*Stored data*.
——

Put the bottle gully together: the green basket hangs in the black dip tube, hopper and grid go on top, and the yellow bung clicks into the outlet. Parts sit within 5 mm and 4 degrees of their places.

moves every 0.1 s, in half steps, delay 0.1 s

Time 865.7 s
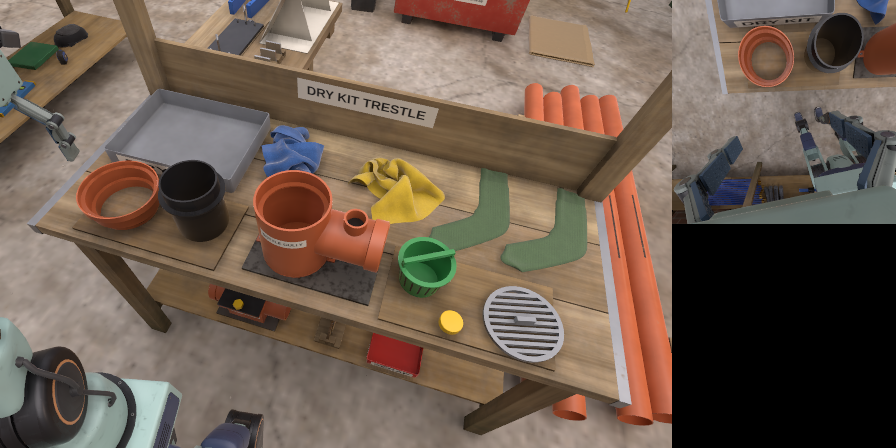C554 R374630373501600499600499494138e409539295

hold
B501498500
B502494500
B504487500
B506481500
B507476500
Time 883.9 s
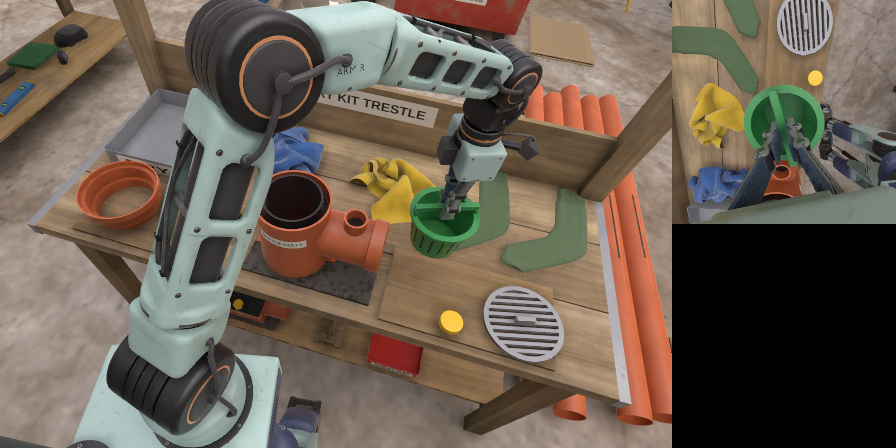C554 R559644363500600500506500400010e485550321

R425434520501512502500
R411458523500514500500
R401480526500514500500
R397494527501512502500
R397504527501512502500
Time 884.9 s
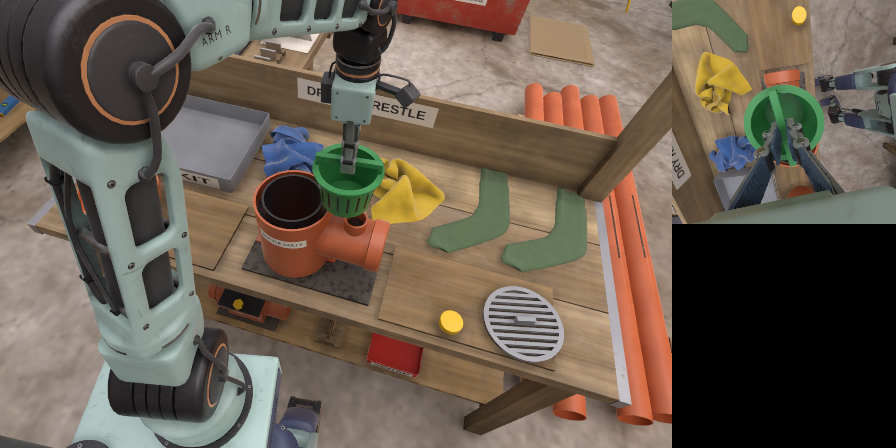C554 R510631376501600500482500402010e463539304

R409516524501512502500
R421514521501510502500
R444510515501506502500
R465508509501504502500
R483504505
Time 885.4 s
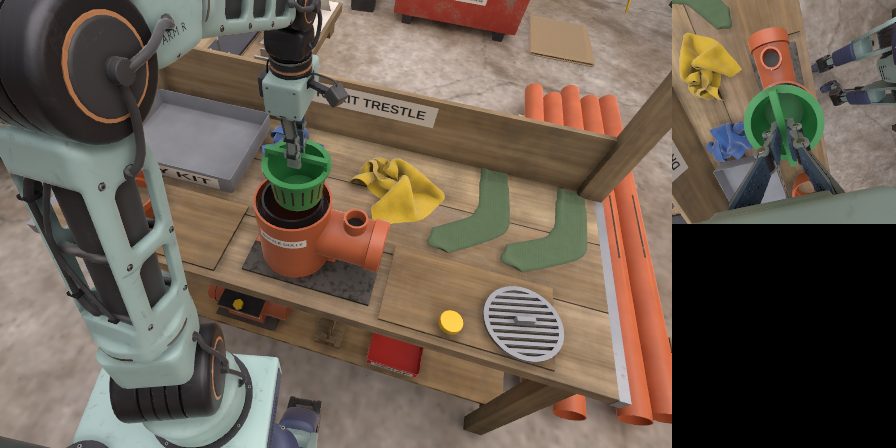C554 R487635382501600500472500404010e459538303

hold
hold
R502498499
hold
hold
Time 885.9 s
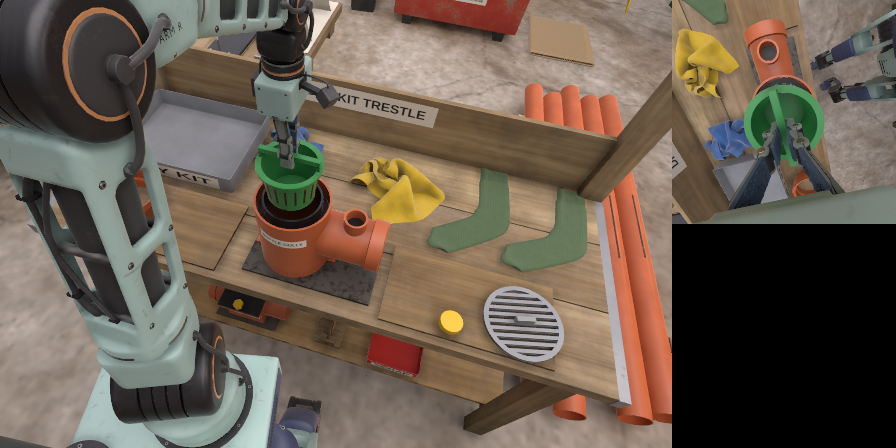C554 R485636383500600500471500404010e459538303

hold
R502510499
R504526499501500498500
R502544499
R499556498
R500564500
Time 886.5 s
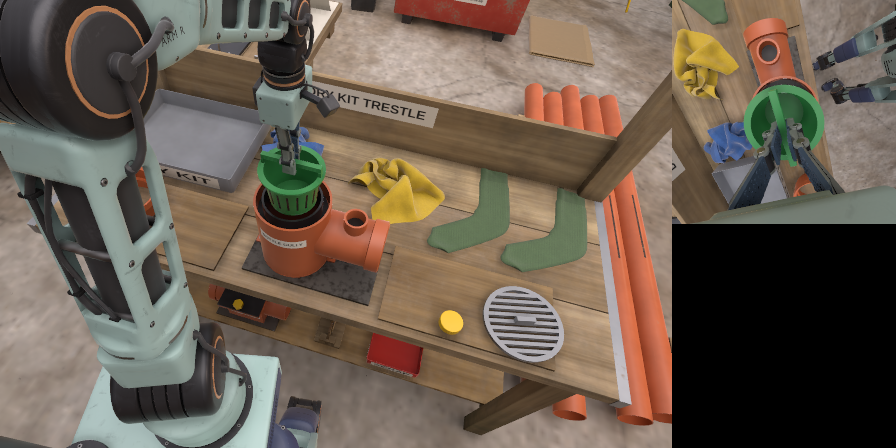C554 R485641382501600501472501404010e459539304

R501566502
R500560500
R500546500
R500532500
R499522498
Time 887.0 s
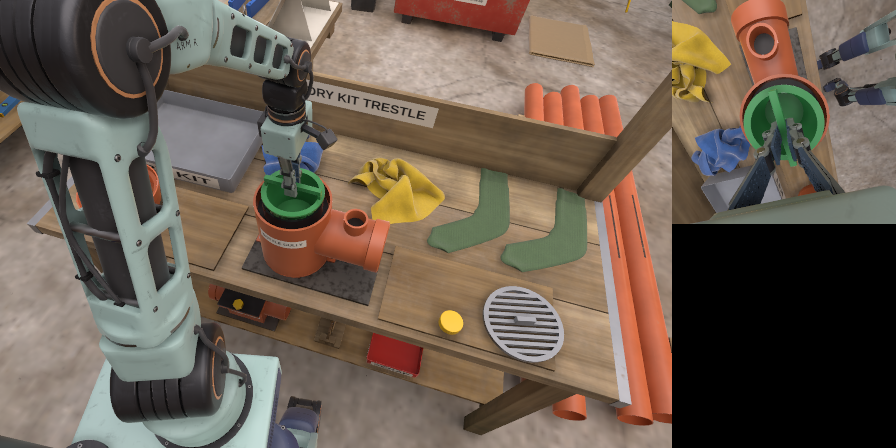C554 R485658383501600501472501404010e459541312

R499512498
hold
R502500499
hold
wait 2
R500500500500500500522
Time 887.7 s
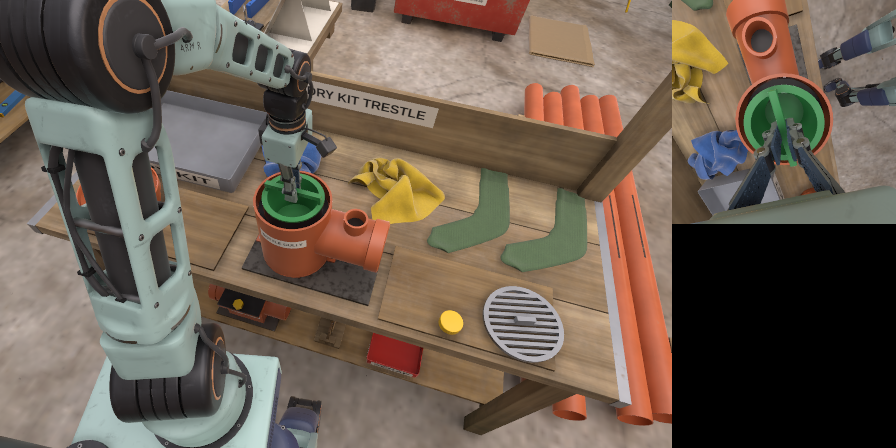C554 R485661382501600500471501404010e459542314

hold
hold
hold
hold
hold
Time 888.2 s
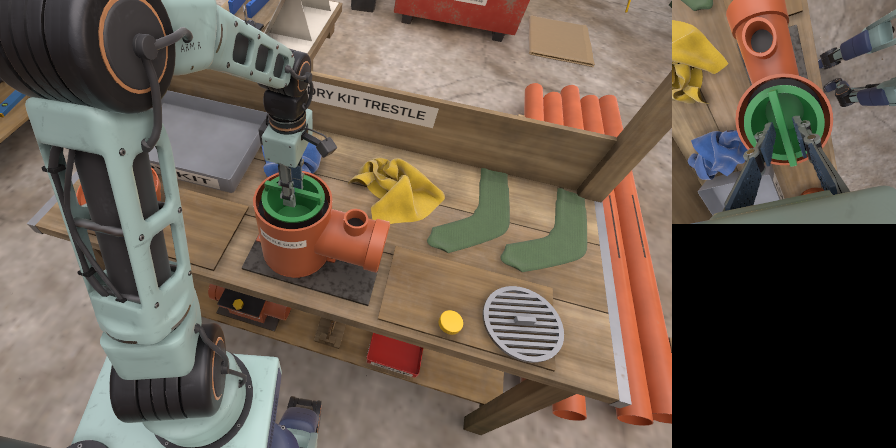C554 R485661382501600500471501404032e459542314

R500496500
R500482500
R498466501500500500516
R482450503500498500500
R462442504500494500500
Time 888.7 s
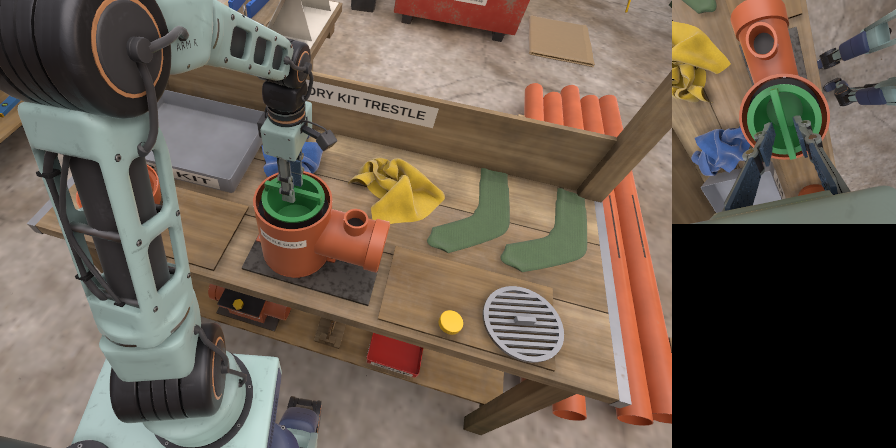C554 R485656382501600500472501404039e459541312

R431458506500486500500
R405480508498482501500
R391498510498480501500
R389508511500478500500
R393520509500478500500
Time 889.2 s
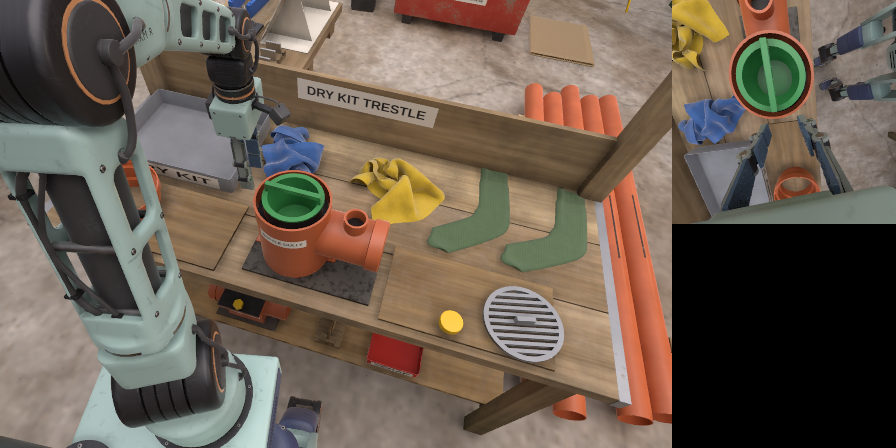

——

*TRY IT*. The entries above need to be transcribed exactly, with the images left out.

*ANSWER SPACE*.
Put the bottle gully together: the green basket hangs in the black dip tube, hopper and grid go on top, and the yellow bung clicks into the outlet. Parts sit within 5 mm and 4 degrees of their places.

moves every 0.1 s, in half steps, delay 0.1 s

Time 865.7 s
C554 R374630373501600499600499494138e409539295

hold
B501498500
B502494500
B504487500
B506481500
B507476500
Time 883.9 s
C554 R559644363500600500506500400010e485550321

R425434520501512502500
R411458523500514500500
R401480526500514500500
R397494527501512502500
R397504527501512502500
Time 884.9 s
C554 R510631376501600500482500402010e463539304

R409516524501512502500
R421514521501510502500
R444510515501506502500
R465508509501504502500
R483504505
Time 885.4 s
C554 R487635382501600500472500404010e459538303

hold
hold
R502498499
hold
hold
Time 885.9 s
C554 R485636383500600500471500404010e459538303

hold
R502510499
R504526499501500498500
R502544499
R499556498
R500564500
Time 886.5 s
C554 R485641382501600501472501404010e459539304

R501566502
R500560500
R500546500
R500532500
R499522498
Time 887.0 s
C554 R485658383501600501472501404010e459541312

R499512498
hold
R502500499
hold
wait 2
R500500500500500500522
Time 887.7 s
C554 R485661382501600500471501404010e459542314

hold
hold
hold
hold
hold
Time 888.2 s
C554 R485661382501600500471501404032e459542314

R500496500
R500482500
R498466501500500500516
R482450503500498500500
R462442504500494500500
Time 888.7 s
C554 R485656382501600500472501404039e459541312

R431458506500486500500
R405480508498482501500
R391498510498480501500
R389508511500478500500
R393520509500478500500
Time 889.2 s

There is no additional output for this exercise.